Recently, United States District Judge Brently Starr in the Northern District of Texas issued a standing order requiring attorneys to file documents certifying that:
- that they did not use generative AI in drafting their court filings, or
- If they did use it, the result was checked by humans in the usual way.
In a similar vein, US Magistrate Judge Gabriel Fuentes in the Northern District of Illinois, required parties to disclose any use of AI.1 That has triggered a debate as to whether such orders are over the top, exactly what is needed or somewhere in the middle.
If nothing else, having the debate itself is a good thing, although it needs to be tempered by the fact that broad, blanket orders might be difficult to comply with, given that many lawyers may be unaware that some of the tools they use are AI-based. ChatGPT gets all the news coverage, but it isn’t even a law-specific tool; many such tools exist, and some use a type of AI.
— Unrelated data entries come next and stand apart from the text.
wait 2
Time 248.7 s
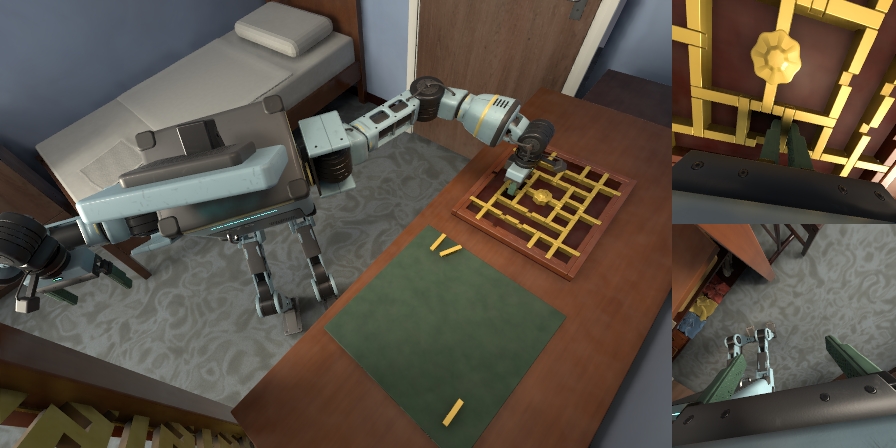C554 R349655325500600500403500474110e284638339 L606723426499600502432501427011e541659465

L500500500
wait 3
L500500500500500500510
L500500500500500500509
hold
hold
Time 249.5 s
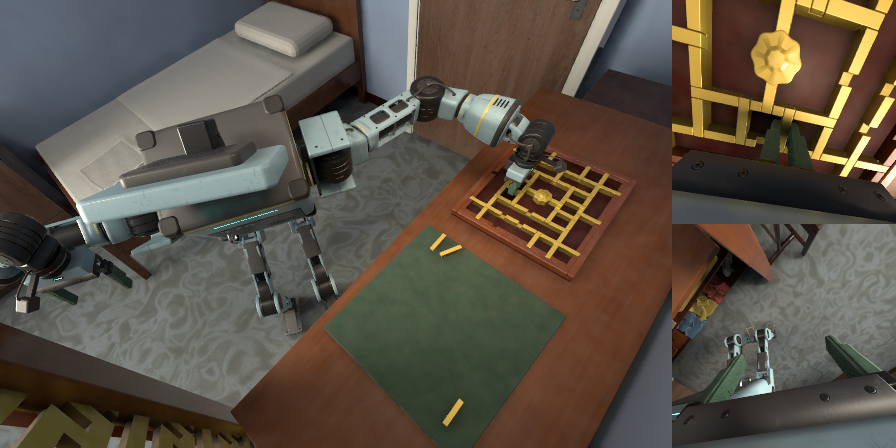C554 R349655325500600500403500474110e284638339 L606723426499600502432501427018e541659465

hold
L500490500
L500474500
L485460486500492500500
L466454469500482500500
The dangers of using ChatGPT without proper checks and balances have become glaringly obvious (as already noted by my colleague David Bowles), but this sort of risk has existed for a long time. Relying on any digitised database can be an issue – search engines can pull up irrelevant cases based on keywords, corrupted links can lead to the incorrect destination, or the database may simply not have been updated due to human error.
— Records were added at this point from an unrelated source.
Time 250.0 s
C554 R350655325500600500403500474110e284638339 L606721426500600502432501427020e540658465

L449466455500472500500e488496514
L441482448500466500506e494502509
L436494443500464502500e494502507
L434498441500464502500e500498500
There has always been the need to ensure that, for example, you have read any cases you cite – and if you think judges, magistrates and tribunal members can’t tell when you haven’t read the case, you are kidding yourself. If you have ever had the chance to watch someone try (as many have) to bluff their way through on Jones-v-Dunkel, you’ll know what I mean.
The significance of the orders of Judges Starr and Fuentes is that courts are acknowledging the use of generative and other types of AI, and are not moving to ban it – which doesn’t mean that these orders are necessarily the best way to go. For example, there is every chance jurors could make assumptions based on such declarations, especially if only one side makes such a declaration.
Could juries presume the use of AI results in an inferior product, or signifies a legal team just mailing it in? If a legal representative realises some weeks into a trial that they have not disclosed in full their AI use, are we in re-trial territory?
These are issues we need to sort out, and soon – because there can be little doubt that ChatGPT and other tools are already being used in our profession. The attorney in Mata v Avianca Ltd 22-cv-1461 was caught out by not reviewing the citations, but it is highly likely that more vigilant lawyers are using ChatGPT as a force-multiplier already, and simply doing a better job proof-reading.
Courts and lawyers need to get their heads together and work out the best way to navigate this brave new world, and getting the tech industry into the tent would no doubt improve the outcome. Given that the future is already here, there isn’t a moment to waste.
1 As reported in Legaltech news, 1 June 2023, by Isha Marathe.